Our blood has a built-in system for breaking up heart attack-inducing clots—and we’re a step closer to drugs that could switch that system on at will.
Australian researchers have won the decades-long race to define the structure of plasminogen—a protein whose active form quickly dissolves blood clots.
The current crop of clot-busting drugs have many side effects, including bleeding and thinning of the blood, so harnessing the body’s own mechanism for clearing clots could offer a better way.An Australian team led by Prof James Whisstock and Dr Ruby Law from Monash University, and Dr Tom Caradoc-Davies from the Australian Synchrotron, was able to manipulate the protein into a crystal that diffracts X-rays—allowing them to reveal the complex 3D structure.

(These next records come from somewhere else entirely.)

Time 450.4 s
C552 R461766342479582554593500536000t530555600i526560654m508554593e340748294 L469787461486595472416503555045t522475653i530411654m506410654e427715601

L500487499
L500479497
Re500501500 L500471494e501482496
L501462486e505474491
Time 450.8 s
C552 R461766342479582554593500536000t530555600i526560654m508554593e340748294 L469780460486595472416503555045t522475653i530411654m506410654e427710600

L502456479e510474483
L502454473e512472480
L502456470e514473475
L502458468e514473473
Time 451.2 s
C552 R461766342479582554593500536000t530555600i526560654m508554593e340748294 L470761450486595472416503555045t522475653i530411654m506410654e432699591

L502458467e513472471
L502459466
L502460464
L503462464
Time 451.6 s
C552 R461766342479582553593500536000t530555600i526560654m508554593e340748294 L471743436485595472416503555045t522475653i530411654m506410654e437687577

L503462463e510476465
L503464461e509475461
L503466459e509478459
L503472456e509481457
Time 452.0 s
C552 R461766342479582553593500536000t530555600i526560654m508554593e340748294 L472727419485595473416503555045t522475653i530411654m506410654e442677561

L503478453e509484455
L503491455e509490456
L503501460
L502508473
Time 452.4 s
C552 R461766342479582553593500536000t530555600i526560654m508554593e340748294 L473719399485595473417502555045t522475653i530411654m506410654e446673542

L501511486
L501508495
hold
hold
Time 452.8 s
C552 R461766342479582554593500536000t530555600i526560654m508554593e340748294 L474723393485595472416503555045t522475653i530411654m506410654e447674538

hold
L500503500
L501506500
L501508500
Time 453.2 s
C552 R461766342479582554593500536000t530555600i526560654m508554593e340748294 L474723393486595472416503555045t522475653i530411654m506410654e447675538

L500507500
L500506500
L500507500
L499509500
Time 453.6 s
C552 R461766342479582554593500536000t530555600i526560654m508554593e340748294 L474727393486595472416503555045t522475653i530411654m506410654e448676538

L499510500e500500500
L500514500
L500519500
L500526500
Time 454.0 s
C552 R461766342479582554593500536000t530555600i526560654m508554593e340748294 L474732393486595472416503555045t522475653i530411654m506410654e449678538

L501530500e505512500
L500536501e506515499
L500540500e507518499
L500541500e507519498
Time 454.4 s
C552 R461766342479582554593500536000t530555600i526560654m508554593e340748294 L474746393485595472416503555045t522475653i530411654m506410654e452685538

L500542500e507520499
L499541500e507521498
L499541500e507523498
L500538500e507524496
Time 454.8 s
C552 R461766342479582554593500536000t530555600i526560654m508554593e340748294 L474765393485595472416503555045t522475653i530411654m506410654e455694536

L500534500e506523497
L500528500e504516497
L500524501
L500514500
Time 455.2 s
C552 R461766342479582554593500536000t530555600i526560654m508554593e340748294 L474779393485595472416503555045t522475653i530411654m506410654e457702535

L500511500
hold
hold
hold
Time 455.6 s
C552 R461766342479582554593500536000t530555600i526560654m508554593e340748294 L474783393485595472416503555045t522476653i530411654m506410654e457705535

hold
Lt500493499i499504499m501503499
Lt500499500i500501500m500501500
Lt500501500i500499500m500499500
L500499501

“Because we could look at the atomic nature of plasminogen using the synchrotron, we were able to answer an almost century-old scientific question—how is plasminogen really activated in the body,” Tom says.
In the past, the molecular details of plasminogen-activating drugs used to treat strokes were not entirely understood.
This latest discovery means that drug companies can fine-tune their development of next generation anti-clotting and “clot busting” drugs and cancer treatments—using their knowledge of the molecule’s structure to design drugs that “switch on” the protein.
This means finding a drug that would mimic the body’s own messengers by fitting into a special site on the protein.
“Once you know what the lock looks like, it’s much easier to make a key,” Tom says.